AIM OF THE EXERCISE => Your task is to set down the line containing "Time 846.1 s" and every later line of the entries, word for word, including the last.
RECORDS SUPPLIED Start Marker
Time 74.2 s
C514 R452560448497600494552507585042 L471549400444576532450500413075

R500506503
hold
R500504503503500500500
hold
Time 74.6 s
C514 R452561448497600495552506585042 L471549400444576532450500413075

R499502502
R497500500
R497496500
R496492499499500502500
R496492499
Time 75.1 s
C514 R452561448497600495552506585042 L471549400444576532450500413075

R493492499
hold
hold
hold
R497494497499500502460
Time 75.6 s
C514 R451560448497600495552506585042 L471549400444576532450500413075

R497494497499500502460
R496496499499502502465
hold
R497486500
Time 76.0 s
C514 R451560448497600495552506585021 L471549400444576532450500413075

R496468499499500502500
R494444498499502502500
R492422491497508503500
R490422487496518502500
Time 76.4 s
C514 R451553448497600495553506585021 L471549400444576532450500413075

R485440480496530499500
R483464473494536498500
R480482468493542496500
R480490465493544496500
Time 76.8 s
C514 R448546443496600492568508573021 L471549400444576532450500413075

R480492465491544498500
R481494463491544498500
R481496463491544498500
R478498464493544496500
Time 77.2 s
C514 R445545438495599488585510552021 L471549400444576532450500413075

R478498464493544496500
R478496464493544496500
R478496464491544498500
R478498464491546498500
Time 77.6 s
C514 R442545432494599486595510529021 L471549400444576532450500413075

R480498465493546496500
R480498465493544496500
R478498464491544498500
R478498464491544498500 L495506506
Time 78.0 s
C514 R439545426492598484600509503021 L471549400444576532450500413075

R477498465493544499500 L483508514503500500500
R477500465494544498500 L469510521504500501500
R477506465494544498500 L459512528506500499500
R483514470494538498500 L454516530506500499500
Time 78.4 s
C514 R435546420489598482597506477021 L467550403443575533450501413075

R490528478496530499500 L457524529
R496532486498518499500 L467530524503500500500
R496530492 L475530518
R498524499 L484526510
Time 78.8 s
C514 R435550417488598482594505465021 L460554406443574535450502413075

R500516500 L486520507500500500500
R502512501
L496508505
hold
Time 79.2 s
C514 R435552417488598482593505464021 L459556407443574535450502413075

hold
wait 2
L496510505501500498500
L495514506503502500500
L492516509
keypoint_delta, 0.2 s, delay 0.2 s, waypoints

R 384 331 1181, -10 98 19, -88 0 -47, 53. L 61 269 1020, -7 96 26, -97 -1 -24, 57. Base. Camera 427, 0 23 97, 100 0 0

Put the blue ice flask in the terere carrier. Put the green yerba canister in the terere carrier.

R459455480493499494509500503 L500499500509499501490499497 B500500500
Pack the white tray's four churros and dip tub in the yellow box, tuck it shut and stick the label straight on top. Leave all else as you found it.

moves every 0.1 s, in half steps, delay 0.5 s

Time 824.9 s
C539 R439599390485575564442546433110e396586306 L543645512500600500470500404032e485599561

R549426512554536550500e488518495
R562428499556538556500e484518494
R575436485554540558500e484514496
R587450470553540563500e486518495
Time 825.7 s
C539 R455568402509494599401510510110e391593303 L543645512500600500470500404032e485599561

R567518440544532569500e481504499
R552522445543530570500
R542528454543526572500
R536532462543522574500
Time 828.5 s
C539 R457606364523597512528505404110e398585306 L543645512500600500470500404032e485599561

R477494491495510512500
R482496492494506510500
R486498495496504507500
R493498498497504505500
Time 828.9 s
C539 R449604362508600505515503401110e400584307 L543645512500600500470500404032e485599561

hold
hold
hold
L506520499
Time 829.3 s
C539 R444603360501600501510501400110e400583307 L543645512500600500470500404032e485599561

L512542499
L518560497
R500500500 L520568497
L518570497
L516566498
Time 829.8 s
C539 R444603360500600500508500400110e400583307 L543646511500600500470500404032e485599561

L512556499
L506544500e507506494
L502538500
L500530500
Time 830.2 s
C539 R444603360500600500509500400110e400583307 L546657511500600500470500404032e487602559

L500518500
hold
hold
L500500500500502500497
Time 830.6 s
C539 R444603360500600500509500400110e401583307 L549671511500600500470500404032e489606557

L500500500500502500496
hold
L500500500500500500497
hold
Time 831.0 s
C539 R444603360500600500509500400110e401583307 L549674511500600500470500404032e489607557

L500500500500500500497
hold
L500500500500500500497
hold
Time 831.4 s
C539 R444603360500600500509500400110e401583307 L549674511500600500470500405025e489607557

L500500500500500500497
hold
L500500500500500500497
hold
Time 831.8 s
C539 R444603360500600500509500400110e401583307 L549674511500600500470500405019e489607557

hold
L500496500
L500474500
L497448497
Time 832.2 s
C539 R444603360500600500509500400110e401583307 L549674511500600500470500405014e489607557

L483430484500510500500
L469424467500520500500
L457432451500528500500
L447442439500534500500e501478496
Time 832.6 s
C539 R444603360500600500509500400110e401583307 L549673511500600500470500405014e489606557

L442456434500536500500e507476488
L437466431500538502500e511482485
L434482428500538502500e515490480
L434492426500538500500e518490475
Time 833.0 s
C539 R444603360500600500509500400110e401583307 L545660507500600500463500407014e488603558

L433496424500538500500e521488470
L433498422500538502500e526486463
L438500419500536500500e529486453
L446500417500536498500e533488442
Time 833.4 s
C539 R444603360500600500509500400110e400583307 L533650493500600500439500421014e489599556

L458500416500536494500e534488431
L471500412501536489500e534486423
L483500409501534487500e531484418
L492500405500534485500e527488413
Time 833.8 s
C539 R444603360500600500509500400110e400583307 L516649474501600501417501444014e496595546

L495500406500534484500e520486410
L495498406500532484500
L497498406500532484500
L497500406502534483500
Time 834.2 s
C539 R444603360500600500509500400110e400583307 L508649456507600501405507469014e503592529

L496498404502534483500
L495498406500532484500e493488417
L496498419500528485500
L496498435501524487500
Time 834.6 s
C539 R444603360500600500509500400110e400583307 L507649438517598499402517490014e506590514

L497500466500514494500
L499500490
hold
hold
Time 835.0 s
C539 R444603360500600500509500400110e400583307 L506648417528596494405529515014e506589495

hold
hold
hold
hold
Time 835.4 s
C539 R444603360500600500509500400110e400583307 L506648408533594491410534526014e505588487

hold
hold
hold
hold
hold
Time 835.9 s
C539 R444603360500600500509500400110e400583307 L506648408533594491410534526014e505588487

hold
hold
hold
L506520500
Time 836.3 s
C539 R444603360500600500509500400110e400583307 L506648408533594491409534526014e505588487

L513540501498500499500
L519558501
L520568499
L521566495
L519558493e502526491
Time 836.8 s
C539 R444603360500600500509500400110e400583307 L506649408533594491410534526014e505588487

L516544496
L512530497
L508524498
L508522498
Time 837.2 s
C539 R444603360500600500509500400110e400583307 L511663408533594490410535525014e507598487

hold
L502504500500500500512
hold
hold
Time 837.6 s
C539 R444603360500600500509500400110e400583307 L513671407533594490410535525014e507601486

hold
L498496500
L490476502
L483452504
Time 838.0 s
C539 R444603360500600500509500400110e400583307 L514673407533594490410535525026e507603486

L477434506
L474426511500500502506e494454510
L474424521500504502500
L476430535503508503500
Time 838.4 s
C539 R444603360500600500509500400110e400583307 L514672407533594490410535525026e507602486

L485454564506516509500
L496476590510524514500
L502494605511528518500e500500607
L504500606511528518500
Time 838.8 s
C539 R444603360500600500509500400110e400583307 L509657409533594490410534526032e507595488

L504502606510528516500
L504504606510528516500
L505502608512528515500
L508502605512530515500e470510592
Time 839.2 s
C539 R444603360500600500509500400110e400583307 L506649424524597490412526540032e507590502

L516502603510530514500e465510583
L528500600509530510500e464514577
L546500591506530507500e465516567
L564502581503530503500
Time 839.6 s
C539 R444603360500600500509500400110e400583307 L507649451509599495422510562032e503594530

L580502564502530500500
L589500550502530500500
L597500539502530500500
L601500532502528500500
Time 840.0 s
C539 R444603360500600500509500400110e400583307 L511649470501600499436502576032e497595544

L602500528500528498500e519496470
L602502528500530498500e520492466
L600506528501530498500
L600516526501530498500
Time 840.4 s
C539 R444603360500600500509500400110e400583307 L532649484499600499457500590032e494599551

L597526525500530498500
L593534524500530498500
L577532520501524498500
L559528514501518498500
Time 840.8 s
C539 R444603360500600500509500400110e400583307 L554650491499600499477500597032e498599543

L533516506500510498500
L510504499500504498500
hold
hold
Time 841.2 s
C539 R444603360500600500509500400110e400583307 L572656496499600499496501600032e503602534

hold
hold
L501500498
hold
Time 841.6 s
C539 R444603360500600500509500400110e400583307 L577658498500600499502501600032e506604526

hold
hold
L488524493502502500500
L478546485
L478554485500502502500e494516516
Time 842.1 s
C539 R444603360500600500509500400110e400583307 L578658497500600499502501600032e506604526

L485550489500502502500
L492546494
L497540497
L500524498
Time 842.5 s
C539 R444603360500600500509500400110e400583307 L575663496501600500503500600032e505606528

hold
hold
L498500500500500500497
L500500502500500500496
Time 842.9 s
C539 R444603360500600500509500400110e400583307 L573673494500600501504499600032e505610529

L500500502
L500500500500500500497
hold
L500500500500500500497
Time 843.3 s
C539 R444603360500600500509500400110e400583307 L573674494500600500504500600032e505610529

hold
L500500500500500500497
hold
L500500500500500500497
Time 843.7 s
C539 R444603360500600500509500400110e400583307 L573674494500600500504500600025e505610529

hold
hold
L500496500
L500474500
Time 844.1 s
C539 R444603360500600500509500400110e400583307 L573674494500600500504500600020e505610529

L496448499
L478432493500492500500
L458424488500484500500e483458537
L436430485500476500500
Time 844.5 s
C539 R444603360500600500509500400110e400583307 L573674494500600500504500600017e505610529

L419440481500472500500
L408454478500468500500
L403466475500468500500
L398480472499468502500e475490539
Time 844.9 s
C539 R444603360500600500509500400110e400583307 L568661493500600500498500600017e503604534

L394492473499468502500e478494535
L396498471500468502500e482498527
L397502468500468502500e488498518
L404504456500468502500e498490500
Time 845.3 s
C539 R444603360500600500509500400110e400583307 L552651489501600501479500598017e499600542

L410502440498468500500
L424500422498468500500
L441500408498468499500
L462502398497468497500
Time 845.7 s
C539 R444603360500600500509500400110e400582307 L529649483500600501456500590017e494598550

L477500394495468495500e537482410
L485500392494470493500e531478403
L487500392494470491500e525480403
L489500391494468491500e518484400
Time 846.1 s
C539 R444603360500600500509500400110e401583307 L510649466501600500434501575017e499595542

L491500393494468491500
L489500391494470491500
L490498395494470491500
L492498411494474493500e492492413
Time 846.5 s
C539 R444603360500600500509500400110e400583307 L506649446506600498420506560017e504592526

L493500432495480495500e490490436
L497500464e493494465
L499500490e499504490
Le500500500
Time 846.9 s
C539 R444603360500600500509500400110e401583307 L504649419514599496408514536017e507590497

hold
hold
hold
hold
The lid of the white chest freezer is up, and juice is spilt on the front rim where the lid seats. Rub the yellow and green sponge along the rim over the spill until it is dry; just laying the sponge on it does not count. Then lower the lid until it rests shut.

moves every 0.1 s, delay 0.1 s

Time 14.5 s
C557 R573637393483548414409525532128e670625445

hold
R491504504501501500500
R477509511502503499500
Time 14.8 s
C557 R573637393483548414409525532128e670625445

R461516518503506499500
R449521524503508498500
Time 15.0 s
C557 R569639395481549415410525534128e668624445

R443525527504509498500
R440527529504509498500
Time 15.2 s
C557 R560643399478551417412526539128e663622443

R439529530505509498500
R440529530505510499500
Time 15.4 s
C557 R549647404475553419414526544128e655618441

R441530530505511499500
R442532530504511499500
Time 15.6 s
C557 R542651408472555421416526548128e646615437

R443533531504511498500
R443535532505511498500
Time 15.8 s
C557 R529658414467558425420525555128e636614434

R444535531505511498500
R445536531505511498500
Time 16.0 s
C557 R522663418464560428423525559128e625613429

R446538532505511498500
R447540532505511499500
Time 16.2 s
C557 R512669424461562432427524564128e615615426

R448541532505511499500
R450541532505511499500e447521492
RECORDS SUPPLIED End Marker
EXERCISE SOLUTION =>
Time 846.1 s
C539 R444603360500600500509500400110e401583307 L510649466501600500434501575017e499595542

L491500393494468491500
L489500391494470491500
L490498395494470491500
L492498411494474493500e492492413
Time 846.5 s
C539 R444603360500600500509500400110e400583307 L506649446506600498420506560017e504592526

L493500432495480495500e490490436
L497500464e493494465
L499500490e499504490
Le500500500
Time 846.9 s
C539 R444603360500600500509500400110e401583307 L504649419514599496408514536017e507590497

hold
hold
hold
hold
The lid of the white chest freezer is up, and juice is spilt on the front rim where the lid seats. Rub the yellow and green sponge along the rim over the spill until it is dry; just laying the sponge on it does not count. Then lower the lid until it rests shut.

moves every 0.1 s, delay 0.1 s

Time 14.5 s
C557 R573637393483548414409525532128e670625445

hold
R491504504501501500500
R477509511502503499500
Time 14.8 s
C557 R573637393483548414409525532128e670625445

R461516518503506499500
R449521524503508498500
Time 15.0 s
C557 R569639395481549415410525534128e668624445

R443525527504509498500
R440527529504509498500
Time 15.2 s
C557 R560643399478551417412526539128e663622443

R439529530505509498500
R440529530505510499500
Time 15.4 s
C557 R549647404475553419414526544128e655618441

R441530530505511499500
R442532530504511499500
Time 15.6 s
C557 R542651408472555421416526548128e646615437

R443533531504511498500
R443535532505511498500
Time 15.8 s
C557 R529658414467558425420525555128e636614434

R444535531505511498500
R445536531505511498500
Time 16.0 s
C557 R522663418464560428423525559128e625613429

R446538532505511498500
R447540532505511499500
Time 16.2 s
C557 R512669424461562432427524564128e615615426

R448541532505511499500
R450541532505511499500e447521492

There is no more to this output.